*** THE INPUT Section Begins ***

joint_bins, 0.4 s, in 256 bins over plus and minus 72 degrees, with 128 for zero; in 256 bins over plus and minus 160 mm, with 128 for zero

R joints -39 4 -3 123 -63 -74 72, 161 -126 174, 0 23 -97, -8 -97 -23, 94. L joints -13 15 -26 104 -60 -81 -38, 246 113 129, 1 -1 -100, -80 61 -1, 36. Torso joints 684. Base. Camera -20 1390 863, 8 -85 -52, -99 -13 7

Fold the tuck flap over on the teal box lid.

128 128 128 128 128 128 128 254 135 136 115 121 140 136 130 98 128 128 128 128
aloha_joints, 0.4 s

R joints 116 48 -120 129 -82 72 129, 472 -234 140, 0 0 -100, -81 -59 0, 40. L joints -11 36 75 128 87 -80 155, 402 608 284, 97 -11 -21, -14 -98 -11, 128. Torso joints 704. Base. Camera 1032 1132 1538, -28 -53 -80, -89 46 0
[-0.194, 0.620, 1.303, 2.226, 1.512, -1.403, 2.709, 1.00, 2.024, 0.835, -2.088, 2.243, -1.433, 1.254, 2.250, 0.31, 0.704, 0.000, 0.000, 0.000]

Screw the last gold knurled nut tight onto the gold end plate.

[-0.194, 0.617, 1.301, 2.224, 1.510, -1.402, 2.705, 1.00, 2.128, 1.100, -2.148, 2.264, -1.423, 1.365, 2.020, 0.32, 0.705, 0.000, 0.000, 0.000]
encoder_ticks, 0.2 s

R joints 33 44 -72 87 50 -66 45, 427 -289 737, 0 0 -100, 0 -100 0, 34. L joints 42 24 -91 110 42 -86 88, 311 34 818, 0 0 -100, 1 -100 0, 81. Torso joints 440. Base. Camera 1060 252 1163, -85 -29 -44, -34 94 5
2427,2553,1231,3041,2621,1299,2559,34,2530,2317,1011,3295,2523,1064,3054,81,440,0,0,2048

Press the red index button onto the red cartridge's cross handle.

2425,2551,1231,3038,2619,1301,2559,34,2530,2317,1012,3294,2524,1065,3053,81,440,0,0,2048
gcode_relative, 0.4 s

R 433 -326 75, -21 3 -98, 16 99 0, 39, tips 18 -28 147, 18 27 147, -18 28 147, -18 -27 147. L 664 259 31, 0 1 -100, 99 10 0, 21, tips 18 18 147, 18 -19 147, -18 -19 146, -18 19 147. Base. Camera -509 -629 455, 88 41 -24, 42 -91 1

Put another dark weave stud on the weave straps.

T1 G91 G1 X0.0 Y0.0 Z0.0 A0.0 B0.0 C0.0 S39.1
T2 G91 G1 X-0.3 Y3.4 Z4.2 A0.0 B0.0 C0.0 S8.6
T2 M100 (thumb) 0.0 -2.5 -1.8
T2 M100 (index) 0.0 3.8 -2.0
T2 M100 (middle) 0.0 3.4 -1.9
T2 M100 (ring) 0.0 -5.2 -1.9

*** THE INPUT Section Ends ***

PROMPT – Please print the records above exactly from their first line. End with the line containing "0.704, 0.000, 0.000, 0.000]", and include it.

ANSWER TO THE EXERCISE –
joint_bins, 0.4 s, in 256 bins over plus and minus 72 degrees, with 128 for zero; in 256 bins over plus and minus 160 mm, with 128 for zero

R joints -39 4 -3 123 -63 -74 72, 161 -126 174, 0 23 -97, -8 -97 -23, 94. L joints -13 15 -26 104 -60 -81 -38, 246 113 129, 1 -1 -100, -80 61 -1, 36. Torso joints 684. Base. Camera -20 1390 863, 8 -85 -52, -99 -13 7

Fold the tuck flap over on the teal box lid.

128 128 128 128 128 128 128 254 135 136 115 121 140 136 130 98 128 128 128 128
aloha_joints, 0.4 s

R joints 116 48 -120 129 -82 72 129, 472 -234 140, 0 0 -100, -81 -59 0, 40. L joints -11 36 75 128 87 -80 155, 402 608 284, 97 -11 -21, -14 -98 -11, 128. Torso joints 704. Base. Camera 1032 1132 1538, -28 -53 -80, -89 46 0
[-0.194, 0.620, 1.303, 2.226, 1.512, -1.403, 2.709, 1.00, 2.024, 0.835, -2.088, 2.243, -1.433, 1.254, 2.250, 0.31, 0.704, 0.000, 0.000, 0.000]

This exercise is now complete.